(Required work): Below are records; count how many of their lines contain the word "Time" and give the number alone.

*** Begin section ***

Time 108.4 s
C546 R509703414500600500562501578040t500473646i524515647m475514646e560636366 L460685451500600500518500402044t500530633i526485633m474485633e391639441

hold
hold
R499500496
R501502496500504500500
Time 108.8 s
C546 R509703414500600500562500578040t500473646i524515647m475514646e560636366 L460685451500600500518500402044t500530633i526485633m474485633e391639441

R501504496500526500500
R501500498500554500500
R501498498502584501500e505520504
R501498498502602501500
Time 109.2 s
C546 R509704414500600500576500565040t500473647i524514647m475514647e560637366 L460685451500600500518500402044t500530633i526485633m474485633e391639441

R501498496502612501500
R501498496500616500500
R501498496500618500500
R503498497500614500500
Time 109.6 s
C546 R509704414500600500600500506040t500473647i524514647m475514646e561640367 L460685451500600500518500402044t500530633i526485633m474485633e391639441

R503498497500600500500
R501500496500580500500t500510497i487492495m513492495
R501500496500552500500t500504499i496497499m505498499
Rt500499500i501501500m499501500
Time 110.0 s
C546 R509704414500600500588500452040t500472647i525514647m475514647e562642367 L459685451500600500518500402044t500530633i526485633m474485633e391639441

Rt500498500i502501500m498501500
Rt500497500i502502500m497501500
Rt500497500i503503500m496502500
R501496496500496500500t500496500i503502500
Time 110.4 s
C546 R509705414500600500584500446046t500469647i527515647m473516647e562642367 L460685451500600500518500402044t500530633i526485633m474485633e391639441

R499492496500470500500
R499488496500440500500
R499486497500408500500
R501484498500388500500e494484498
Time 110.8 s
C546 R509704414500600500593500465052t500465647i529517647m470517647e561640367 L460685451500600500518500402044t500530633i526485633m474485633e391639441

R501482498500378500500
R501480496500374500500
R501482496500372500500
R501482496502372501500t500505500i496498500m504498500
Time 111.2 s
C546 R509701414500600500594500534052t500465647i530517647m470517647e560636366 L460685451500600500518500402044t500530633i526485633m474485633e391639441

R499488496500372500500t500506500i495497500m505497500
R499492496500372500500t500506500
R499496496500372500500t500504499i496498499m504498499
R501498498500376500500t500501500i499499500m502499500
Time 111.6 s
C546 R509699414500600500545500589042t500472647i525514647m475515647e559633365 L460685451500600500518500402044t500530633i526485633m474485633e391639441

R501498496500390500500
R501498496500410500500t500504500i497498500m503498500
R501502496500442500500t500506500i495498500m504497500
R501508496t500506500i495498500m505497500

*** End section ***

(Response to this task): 9